Does redundancy in ground truth labels hurt model performance

Let’s say I am training an object detection algorithm where the goal is to identify the class as well as the bounding box .

Now if in my dataset if a majority of the ground truth bounding boxes have the same values,then will this in any way impact the model’s learning capability.

For example while training a basic object detection model on the above mentioned dataset,I noticed that when the model was given a new unseen images,it was unable to correctly predict the bounding box.

Preview of dataset is shown below

Class 1
image 1 bbox coords 192 63 242 243
image 2 bbox coords 192 63 242 243
.
.
.
.
.image 19

in each image,object is either zoomed in or being viewed from different angle.
(Also please note that the bounding box coordinates are not an exact representation of my dataset and were included to give an idea of what my dataset looks like).
I tried computing the R2 score between the predicted bounding box and actual bounding box,and found that for unseen examples the R2 score came out to be highly negative.
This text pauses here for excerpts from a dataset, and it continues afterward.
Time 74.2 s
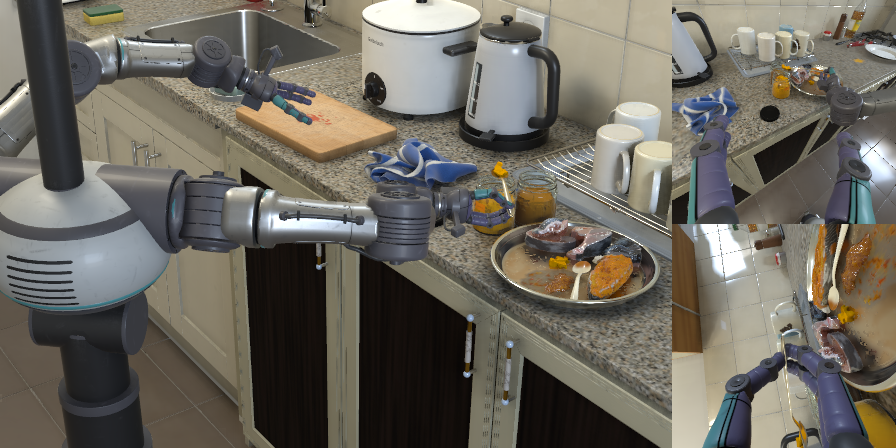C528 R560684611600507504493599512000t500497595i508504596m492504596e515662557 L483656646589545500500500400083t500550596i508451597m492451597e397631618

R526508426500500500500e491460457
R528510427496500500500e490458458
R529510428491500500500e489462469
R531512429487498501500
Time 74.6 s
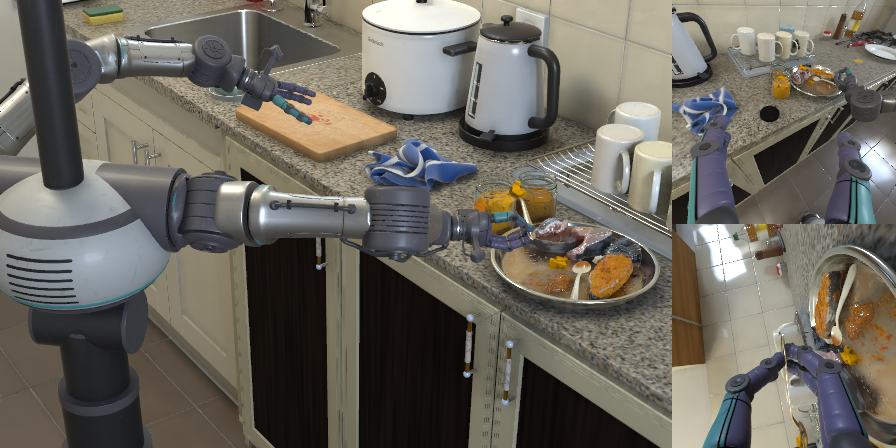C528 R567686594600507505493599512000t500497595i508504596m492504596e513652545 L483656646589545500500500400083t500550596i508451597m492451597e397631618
My guess would be that the model might learn to predict the “majority” bounding box coordinates in the same way it would learn to predict the majority class index in an imbalanced classification use case.

So in a sense ,can we assume that there might be some overfitting,as such would you recommend making changes in the dataset so that the bounding box distribution is properly captured.
I tried to use weighted sampling during training process but that didn’t give me any significant improvements.